I think you may be right about not needing sigma. I think I was confused by the Lotka-Volterra example above where there were priors for the ode model parameters, but then also one for the variance of the normal distribution in the likelihood. So I just assumed there needed to be some variance parameter in the likelihood without really thinking about it. I also changed `pred_sum` as you suggested, which makes more sense, and now it works! I was getting a lot of numerical issue warnings but these were resolved by using `BinomialLogit` instead of `Binomial`. The fit to the data is not great, but I still need to figure out my priors better and try a few of the different samplers. Thanks a lot for your help!

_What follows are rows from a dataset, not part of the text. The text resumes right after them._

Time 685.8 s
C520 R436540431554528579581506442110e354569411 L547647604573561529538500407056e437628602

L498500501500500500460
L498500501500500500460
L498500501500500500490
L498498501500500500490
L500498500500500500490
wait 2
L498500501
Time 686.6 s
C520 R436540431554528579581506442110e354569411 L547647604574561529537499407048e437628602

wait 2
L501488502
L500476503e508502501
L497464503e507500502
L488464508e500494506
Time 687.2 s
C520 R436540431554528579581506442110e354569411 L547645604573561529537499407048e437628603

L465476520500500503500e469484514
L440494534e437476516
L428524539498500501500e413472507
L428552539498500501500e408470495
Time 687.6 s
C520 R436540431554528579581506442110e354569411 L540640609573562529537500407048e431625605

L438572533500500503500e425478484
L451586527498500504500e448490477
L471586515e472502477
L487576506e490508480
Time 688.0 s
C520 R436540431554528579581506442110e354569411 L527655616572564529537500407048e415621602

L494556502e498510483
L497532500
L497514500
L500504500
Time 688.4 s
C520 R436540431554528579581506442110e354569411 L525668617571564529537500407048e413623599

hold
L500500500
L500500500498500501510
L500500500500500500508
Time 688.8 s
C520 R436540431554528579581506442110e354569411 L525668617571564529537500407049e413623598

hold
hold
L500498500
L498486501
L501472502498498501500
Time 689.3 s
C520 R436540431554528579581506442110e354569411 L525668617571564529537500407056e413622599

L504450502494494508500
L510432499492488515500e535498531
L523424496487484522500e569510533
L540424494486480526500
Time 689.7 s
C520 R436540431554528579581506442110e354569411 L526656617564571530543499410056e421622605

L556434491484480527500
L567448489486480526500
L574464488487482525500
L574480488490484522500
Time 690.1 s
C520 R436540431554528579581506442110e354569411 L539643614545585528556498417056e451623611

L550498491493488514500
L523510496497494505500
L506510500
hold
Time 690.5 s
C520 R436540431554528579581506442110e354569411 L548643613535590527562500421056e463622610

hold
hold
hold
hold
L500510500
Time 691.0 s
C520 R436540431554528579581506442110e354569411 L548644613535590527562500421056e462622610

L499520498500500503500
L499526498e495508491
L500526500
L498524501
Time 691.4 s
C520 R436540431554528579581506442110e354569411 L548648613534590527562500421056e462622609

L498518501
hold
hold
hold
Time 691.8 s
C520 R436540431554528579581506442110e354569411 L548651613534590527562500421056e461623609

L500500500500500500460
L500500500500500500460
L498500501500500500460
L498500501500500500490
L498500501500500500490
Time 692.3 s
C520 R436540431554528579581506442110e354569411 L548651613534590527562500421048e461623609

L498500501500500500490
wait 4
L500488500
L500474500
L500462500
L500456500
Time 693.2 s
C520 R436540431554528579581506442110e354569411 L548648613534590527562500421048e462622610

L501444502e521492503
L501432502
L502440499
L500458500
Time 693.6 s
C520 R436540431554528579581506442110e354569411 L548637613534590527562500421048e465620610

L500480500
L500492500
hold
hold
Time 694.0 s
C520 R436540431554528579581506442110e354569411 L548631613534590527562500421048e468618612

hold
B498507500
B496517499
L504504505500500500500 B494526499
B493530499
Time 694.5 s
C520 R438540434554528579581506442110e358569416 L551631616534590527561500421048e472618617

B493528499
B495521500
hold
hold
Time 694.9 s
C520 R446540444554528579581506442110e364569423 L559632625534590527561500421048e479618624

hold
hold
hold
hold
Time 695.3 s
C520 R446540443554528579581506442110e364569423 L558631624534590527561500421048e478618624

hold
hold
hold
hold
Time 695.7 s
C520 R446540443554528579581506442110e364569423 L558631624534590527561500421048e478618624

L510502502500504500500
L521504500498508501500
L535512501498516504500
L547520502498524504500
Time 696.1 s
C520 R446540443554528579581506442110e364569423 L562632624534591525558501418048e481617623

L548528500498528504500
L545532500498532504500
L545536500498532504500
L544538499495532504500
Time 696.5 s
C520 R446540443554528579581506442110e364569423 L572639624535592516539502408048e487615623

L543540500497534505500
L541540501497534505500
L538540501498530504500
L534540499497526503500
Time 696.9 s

This is what I ended up with:

``````    tspan11 = (0.0,81.0)
u0 = [0.0;0.0;0.0]

#Priors

muU ~ truncated(Normal(0.001,0.002),0.001,0.02)
muI ~ truncated(Normal(0.001,0.002),0.001,0.02)
m ~ truncated(Normal(12.5,5.0),0,90)
tau ~ truncated(Normal(50.0,50.0),10.0,120.0)

p11 = [muU, muI, m, tau]
prob11 = ODEProblem(DevDelay_simpODE,u0,tspan11,p11)
predicted = solve(prob11,Tsit5(),saveat=datax11)
for i = 1:length(predicted)
lar_sum = data[1,i] + data[2,i]#Total number of larvae counted
pred_prob = predicted[i][1] / sum(predicted[i][1:2]) #Proportion of larvae that are U
data[1,i] ~ BinomialLogit(lar_sum,pred_prob) #likelihood of observing data assuming it was drawn from a binomial with # of trials (n) = pred_sum and success rate (p) = pred_prob
end
end

model = fit11_5(data_11)
@time chain11_5 = sample(model, NUTS(.65),500)
# @time chain11_5 = sample(model, HMC(0.01,10),1000)
plot(chain11_5)
``````

After playing around a bit, I found the poor fit was due to my priors (which were arbitrary at this point). By changing the priors to (0.0, Inf) and using the MH sampler it runs really fast, high ESS, and gives a good result. Thanks again for your help!